Outra maneira de racionalização é culpar o outro, por exemplo, tomar o lugar de alguém numa fila e culpar o outro por não estar displicente, desatento, isentando-se de qualquer culpa.

 

6. Formação reativa

Há inversão de sentimentos, diante de um objeto de desejo. Por exemplo, se tenho apreço ou amor por algo ou alguém, e, sabendo que esse sentimento não é correto, não o admito e passo a emoções opostas extremas, fazendo-me de vítima, de injustiçado.

 

7. Expiação

O indivíduo, sentindo-se incapaz de lidar com o sentimento de culpa de seu erro, quer pagar o preço, imediatamente. Ou seja, precisa ‘expiar’ ou projetar em alguém já pré-determinado essa angústia.

 

8. Deslocamento

Diante de uma ofensa, uma reprimenda, uma mágoa, você permanece calado, mas, depois, precisa encontrar algo ou alguém para descarregar sua raiva, seu mal-estar.

Além desses mecanismos, ainda podemos laborar em outras situações, como:

a. Dissonâncias cognitivas

Quando há uma contradição entre meus pensamentos e sentimentos e minha prática diária.

 

 

 


b. Distorções cognitivas

Maneira destorcida de interpretar certas situações e fatos do dia-a-dia.

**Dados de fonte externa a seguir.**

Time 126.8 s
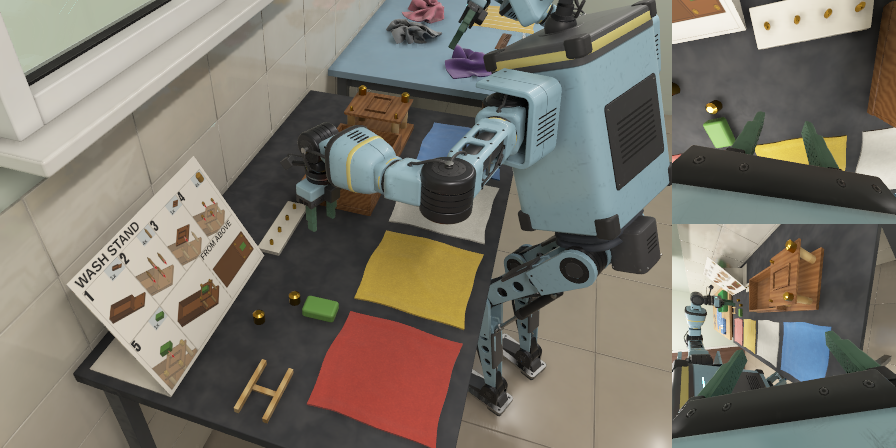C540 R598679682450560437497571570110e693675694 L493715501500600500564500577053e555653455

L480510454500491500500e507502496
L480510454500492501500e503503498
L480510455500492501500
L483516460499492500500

As distorções cognitivas são um esforço para nos convencer de algo que não é, realmente, verdade. E nos fazem sentirmo-nos mal conosco, mal-estar psicológico e emocional intensos.

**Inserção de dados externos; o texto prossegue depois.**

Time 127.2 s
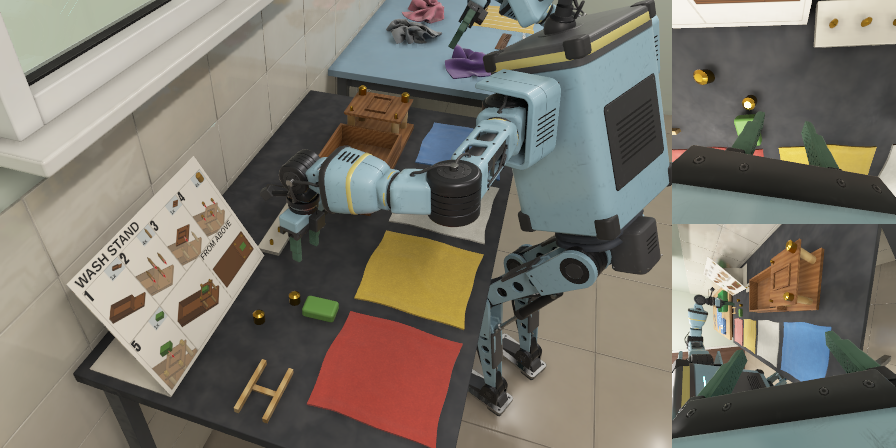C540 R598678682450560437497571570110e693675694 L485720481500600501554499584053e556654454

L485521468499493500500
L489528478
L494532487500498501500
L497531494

Exemplos: ‘As pessoas olham para mim com desprezo’, ‘Não presto para nada’, ‘Quando falei para o padre que estava tentando ser santo, ele me deu um sorriso irônico, achando que eu sou incapaz’.

Conhecer os mecanismos, que nos molestam e nos camuflam, ajuda bastante no exercício do autoconhecimento e nos predispõe a ver com mais firmeza os percalços que nos estão dificultando o seguimento de Jesus Cristo.

Além disso, há pessoas dominadas por imunidade cognitiva, que não conseguem admitir mudanças em seus padrões mentais.

É necessário compreender que a santidade é uma jornada e nunca se aloja numa zona de conforto, nem se isola numa ilha. Abre-se para sempre novos propósitos, prepara-se para novos riscos, expande seus horizontes, tem consciência dos erros que comete, os quais impulsionam o crescimento da fé, na humildade de servo de Deus.

Li, em algum lugar, o seguinte monólogo:

Eu quis e não consegui.

Eu tentei e não deu certo.

Eu mudei de caminho e de nada adiantou.

Foi, então, que cheguei à conclusão de que o problema estava em mim: eram as minhas escolhas erradas.

Isso pode até assustar, mas permanecer parado será bem mais perigoso.

 

 

A oração: instrumento de autoconhecimento

 

“Por que dormis? Levantai-vos, orai, para não cairdes em tentação.”[12]

 

Clemente de Alexandria escreveu:

“Parece, pois, que o mais importante de todos os conhecimentos é o conhecimento de si próprio; pois, quando alguém se conhece a si próprio, ele há de chegar ao conhecimento de Deus.”[13]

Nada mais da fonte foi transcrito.